Singapore Compared to Others: Where is the line drawn?
One may ask, why do these thresholds differ? At a certain level, these thresholds in practice are arbitrary. However, they have clear welfare implications of changing these thresholds. For example, in the value attached to toehold acquisitions. Which are requiring to be considering before changing them. The difference, perhaps, can be explaining by looking at the shareholdings and the ownership structures prevailing in these countries. Looking at Singapore, there is a very limited number of companies that are widely held. Most companies are government link (where the government owns 20% or more of the share capital), government owned or family controlled.
Controlling interest in terms of voting power.
There are also significant crossholdings across these firms which are again, ultimately, control by these same families. Therefore, in these companies, a person or group of persons not only exercise control over the company. But also have a controlling interest in terms of voting power. Consequently, a high number of shares would be requiring in order challenging this kind of control thereby justifying the 30% threshold. Unlike Singapore, however, in the UK, ownership of most companies is widely dispersed and has been so since the beginning of the 20th century for several reasons. With the rise of institutional investors, a large amount of the equity shareholdings in the majority of the UK firms are control by them.

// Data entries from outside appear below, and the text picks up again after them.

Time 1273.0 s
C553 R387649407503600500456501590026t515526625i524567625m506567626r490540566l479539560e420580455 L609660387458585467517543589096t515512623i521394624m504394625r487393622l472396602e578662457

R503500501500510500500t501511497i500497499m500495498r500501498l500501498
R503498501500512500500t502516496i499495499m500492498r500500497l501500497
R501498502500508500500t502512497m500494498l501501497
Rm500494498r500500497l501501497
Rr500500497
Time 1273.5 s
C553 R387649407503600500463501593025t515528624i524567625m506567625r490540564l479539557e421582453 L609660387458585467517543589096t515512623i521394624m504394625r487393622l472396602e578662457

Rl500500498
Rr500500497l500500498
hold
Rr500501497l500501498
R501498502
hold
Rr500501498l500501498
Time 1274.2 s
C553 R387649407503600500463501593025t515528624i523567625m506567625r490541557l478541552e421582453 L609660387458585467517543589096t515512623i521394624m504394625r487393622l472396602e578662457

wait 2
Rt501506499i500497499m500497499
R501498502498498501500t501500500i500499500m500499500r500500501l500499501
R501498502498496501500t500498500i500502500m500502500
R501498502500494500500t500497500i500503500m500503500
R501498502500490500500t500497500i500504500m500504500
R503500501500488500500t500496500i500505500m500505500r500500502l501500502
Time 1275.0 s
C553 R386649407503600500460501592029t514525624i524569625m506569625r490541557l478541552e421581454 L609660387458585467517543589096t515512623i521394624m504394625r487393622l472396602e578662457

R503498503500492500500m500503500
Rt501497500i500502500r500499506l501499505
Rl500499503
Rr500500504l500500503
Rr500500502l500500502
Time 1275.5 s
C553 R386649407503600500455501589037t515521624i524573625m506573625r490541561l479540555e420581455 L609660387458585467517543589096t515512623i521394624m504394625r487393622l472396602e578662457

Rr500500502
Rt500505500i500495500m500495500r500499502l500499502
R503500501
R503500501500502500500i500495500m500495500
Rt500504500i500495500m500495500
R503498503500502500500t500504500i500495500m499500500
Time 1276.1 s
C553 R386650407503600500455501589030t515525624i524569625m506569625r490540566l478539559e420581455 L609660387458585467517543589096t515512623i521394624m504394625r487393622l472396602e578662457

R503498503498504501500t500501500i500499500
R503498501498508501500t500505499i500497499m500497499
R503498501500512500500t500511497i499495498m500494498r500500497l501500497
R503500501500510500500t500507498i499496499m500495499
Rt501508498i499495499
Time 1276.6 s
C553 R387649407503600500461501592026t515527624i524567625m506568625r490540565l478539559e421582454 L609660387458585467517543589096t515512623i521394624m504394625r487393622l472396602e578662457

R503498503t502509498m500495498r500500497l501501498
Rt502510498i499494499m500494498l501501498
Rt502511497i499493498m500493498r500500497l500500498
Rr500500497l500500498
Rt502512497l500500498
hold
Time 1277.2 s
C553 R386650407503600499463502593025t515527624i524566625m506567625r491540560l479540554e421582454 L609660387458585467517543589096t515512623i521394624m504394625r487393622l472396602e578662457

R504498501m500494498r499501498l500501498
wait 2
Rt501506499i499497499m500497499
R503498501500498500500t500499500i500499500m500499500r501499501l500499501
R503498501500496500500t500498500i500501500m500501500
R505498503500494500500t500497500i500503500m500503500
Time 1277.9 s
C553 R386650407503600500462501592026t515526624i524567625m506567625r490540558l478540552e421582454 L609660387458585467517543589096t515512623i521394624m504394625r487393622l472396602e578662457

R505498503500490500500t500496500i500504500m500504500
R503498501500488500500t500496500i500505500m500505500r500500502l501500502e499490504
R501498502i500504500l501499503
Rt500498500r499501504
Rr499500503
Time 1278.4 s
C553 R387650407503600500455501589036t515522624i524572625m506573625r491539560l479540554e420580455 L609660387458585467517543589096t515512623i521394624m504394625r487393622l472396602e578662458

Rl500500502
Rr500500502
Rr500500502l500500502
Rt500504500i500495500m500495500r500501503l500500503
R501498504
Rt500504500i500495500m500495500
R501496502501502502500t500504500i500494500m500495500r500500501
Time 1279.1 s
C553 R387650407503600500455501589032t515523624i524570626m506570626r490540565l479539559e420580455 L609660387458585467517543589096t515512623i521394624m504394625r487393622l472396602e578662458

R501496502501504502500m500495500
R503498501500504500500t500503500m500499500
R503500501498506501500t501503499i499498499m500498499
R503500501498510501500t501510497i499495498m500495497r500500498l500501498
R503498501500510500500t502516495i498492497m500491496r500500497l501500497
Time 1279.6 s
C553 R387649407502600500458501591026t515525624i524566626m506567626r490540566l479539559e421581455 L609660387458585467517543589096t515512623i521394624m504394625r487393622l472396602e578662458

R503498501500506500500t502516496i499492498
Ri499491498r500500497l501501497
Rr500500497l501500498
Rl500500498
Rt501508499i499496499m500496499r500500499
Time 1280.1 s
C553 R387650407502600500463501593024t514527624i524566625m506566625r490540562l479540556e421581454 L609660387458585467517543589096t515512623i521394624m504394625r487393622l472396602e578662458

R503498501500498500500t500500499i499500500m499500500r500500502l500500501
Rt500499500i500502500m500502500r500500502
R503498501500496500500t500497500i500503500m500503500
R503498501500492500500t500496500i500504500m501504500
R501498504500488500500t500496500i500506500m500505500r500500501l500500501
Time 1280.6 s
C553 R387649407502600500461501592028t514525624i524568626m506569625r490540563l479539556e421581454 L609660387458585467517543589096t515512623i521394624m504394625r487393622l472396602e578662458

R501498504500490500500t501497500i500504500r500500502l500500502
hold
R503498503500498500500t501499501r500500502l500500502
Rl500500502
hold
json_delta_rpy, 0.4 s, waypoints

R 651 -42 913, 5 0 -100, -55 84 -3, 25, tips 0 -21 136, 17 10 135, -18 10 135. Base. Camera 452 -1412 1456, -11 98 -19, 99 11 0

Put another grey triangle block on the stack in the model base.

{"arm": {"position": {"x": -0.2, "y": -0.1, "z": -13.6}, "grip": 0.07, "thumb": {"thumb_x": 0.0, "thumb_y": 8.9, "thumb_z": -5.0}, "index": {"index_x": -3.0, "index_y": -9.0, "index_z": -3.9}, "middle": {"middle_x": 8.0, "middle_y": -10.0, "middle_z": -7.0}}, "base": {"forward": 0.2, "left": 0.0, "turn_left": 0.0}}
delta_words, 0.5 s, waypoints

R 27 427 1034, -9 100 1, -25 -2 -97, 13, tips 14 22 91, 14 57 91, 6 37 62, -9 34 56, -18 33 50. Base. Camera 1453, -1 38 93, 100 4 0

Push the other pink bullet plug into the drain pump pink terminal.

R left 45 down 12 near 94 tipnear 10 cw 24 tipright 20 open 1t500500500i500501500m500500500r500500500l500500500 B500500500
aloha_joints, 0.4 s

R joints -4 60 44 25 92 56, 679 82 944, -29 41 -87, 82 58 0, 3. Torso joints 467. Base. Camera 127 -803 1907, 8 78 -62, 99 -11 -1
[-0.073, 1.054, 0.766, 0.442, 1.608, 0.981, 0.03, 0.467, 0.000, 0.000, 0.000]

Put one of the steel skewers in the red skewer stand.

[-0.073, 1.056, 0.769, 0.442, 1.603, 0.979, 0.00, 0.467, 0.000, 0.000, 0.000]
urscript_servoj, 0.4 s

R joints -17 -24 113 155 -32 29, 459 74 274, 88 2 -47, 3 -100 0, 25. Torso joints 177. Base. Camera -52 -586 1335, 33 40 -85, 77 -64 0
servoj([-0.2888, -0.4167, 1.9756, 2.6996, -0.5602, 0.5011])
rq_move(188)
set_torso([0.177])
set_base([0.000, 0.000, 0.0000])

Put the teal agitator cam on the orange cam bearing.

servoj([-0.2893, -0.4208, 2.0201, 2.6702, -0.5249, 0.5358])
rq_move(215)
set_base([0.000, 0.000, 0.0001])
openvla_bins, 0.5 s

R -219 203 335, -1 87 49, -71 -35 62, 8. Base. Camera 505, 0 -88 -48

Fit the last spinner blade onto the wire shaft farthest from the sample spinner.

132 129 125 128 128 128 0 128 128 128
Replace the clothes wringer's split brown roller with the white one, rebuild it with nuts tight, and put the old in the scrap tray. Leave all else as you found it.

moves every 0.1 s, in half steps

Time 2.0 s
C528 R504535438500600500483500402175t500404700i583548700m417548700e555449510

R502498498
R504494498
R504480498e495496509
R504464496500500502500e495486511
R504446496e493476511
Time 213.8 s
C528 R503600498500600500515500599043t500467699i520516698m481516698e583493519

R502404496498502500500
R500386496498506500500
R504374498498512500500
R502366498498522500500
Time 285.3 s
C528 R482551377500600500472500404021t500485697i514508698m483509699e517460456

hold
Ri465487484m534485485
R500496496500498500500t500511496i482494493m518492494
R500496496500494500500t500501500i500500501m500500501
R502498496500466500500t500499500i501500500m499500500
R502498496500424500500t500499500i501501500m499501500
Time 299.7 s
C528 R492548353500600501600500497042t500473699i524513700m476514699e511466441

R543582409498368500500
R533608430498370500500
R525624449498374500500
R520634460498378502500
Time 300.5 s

Family ownership and/or control over companies are very low as compar to other European countries. However, since controlling stakes is hold by institutional investors. It is very difficult to acquire control over the voting rights in the company. Thereby, justifying the high threshold. Turning to the odd man out, India has taken to the Anglo-American system despite the unique features of Indian corporate culture. It has an ownership system which is a hybrid of the English and Singaporean systems. On one hand, India has an insider model of corporate governance where the dominant corporations were control by a small bunch of “insider” shareholders. Such a group is usually a family or the State and the inter-locking and pyramiding of corporate control within these groups helps secure their position and control over the company. It also increases the potential for violation of the rights of the minority shareholders.
Securities & Futures Act (“SFA”)
However, when one looks at the absolute ownership. These persons or groups own relatively small percentages of the voting rights in the company, much lesser than a majority percentage although they exercise considerable control over the corporations. A large amount of equity capital is own mostly by their institutional investors, both, domestic and foreign. Further, there are a wide number of disperse shareholders across the country.
Thus, even a threshold as low as 15% can sometimes affect the amount of control exercised in a company, thereby justifying the low threshold. In Singapore, Section 140 of the Securities & Futures Act (“SFA”) makes it an offence for any person to make an offer without an intention to make or honour or without any reasonable grounds for believing that he will be able to perform his obligations if the offer is accepted or approved punishable with fine and/or imprisonment of up to 7 years.
SFA and STC
Further, the SFA and the STC prohibit persons in possession of price sensitive information from dealing. And the SFA also provide for criminal sanctions for insider trading. However, breach of the STC itself does not attract any criminal liability per se. Although the SIC has the power to invoke such sanctions (including public censure) as it may decide for breach of the rules. Also, if SIC has reason to believe that a criminal offence is committing. Then it can recommend the Attorney General to prosecute the offender.
India, UK and Singapore
When the following are comparing – India, the UK and Singapore. We can realize that India has a bit stronger penalties for the common violation of their rules under takeover regulations, while the UK and Singapore do not. Going moreover, when it comes to the case of the UK. This is true despite the fact that the Takeover Panel is statutorily empower to impose compensatory liabilities where breach results in requiring pecuniary payments, a power it has rarely exercised.
Thus, UK and Singapore appear to have taken a softer stand on the issue as compared to India. This can be understood by, once again, examining the context in which these rules operate. The researchers believe that many of the aforementioned reasons for such a system in the UK also explain the situation in Singapore. Further, it can also be explain by the principles and features that were emphasis in its drafting. Emphasis is lay on speeding up the takeover process, providing flexibility and preventing contentious litigation.
Equity share capital
Further, as has already been discussed, the Singapore market is a relatively small market with key families and the government controlling a large portion of the equity share capital. Additionally, these are the most likely persons to act as bidders in a takeover process. Therefore, not only is it easy to enforce compliance with the STC by the SIC. But it is also in the best interests of these various players in the market for corporate control who cannot afford censure from the market in which they hope to operate in the future.
Finally, the business environment and policies behind regulation in Singapore is very different from the West. The government has a conscious policy of not regulating areas unless absolutely necessary. In an attempt to make Singapore as business friendly as possible. The government is hesitant to increasing business costs and legislate on issues that can otherwise be voluntarily addresse by companies. Not only that, it employs a mixture of consensus building and the incentivising compliance. Rewarding a good corporate behaviour and providing great guidelines to help companies get to that point and wished goal.